The Schweizer SGU 1–6 was a United States Open Class, single-seat, high-wing, pod-and-boom glider built by Schweizer Metal Aircraft Company of Elmira, New York.

The sole SGU 1–6 built was completed in 1937 as an experimental aircraft and registered N17897. The design was never certified.

==Design and development==
Schweizer Aircraft started construction of the 1–6 prototype in 1937. The aircraft was built to compete in the Eaton Design Contest held in conjunction with the 8th US National Gliding Championships. This competition was open to any new American glider design that had not been flown at a previous National Championship. The rules required drawings and stress analysis data to be presented with the completed aircraft. The intention was that the winning design would be made available as drawings and kits for amateur construction and that Bureau of Air Commerce design approval would be eventually obtained as well.

The winners of the contest and the cash prizes won were:
- First – US$700 – ABC Sailplane, Arthur B Schultz, designer
- Second – US$500 – Ross RS-1 Zanonia Sailplane, Harland Ross, designer
- Third – US$300 – SGU 1–6 Utility Glider, Ernst and Paul Schweizer, designers

The SGU was the first all-metal glider built. It was an unusual design with a high-mounted strut-braced wing and a tube-style boom ending in a cruciform tail. The design was intended to be simple and cheap to produce.

None of the winning designs in the Eaton Contest proved to be as easy to construct as was envisioned by the contest organizers and the lessons learned from the contest lead the Schweizer brothers to start with a clean sheet design for their next effort. This new design would achieve the aims that the 1937 Eaton Contest gliders failed to make.

The subsequent Schweizer SGU 1-7 lead to the successful Schweizer SGU 1-19 which, with two seats installed, grew into the Schweizer SGU 2-22 trainer and finally the Schweizer SGS 2-33.

==Operational history==
The SGU 1–6 was not actually flown in competition, despite being designed for the 1937 US Nationals and being present at the competition.
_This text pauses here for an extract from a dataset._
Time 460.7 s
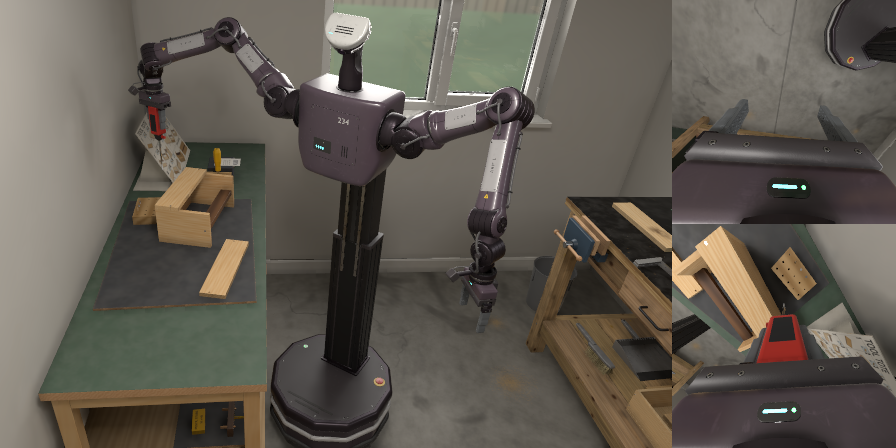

The Schweizer brothers were all pilots of low experience in 1937 and had hoped to have a well-known pilot fly the 1–6 in the US Nationals. Top soaring pilot Jack O'Meara was attending the competition and did not have a sailplane to fly. The Schweizers offered O'Meara the use of the 1–6 for the contest, hoping that he would score well flying it and thus promote the design.

O'Meara declined the loan of the 1–6, hoping to secure a higher performing aircraft instead, in more keeping with his status as a competitive pilot and so the 1–6 did not fly in the Nationals.

The sole SGU 1–6 built no longer exists. Its FAA registration number, N17897, now belongs, appropriately enough, to a Schweizer SGS 2-33.